The cast also includes Jackie Burroughs as Mrs. Ferguson, a pioneer woman in the community whose hard life has made her much older in appearance and spirit than her actual age.

The film was shot in Alberta, primarily around Blackie and at Heritage Park Historical Village in Calgary. It was broadcast by CBC Television on January 8, 1984.

==Response==
The film was positively reviewed by critics.

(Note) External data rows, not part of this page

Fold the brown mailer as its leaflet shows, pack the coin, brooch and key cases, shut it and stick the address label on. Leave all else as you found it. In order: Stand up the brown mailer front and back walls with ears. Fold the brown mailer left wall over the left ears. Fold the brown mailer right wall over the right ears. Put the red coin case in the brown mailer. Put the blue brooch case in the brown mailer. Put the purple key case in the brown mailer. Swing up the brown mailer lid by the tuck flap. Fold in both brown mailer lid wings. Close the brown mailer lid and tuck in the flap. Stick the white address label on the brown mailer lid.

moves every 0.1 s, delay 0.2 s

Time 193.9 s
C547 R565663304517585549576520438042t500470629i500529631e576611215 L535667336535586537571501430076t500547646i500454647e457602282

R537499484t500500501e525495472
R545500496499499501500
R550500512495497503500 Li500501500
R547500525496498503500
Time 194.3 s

Rick Groen of The Globe and Mail called it a thinly-plotted but charming film, writing that "in a film built on atmosphere, perhaps the principal architects are director Rob Iscove and cinematographer Vic Sarin. Sarin's work is nothing short of superb, so vivid that it even survives the compression onto the small screen. In his adroit hands, amber waves of grain go far beyond the visually cliched. From close-up to long-shot, the sight consistently echoes the sense - the pinched and burnished faces of men tied too closely to the land, the nocturnal lamp of the community hall the only reprieve in a sea of blackness. And when the Chautauqua - another light in another darkness - finally arrives, it's Iscove who really goes to town, artfully weaving the touring performers into the ongoing performance, the show into the show. Again, the co-operative theme is reinforced, and apparent isolation becomes total integration. Total indeed, for in the end the viewer himself is emotionally drawn in, swept back by television to a time before television, before the mixed blessing of the mass media turned that shining beacon into a blinding glare."

Mike Boone of the Montreal Gazette praised the performances of Green, Kelly and Burroughs, writing that "the romance of Chautauqua Girl will doubtless set hearts to fluttering in television land, but the film is infinitely richer and more complex than your standard boy-meets-girl romantic fluff". He concluded that "the CBC drama department bombed earlier this season with the dreadful Vanderburg miniseries. Chautauqua Girl puts the network back on course toward offering viewers quality drama that is distinctively Canadian in style and theme. We can all be proud of what our national network has done here. Chautauqua Girl should not be missed."

The film won the ACTRA Award for Best Television Program at the 14th ACTRA Awards in 1985. Green was also nominated for Best Television Actress, and Locke was nominated for Best Television Drama Writing.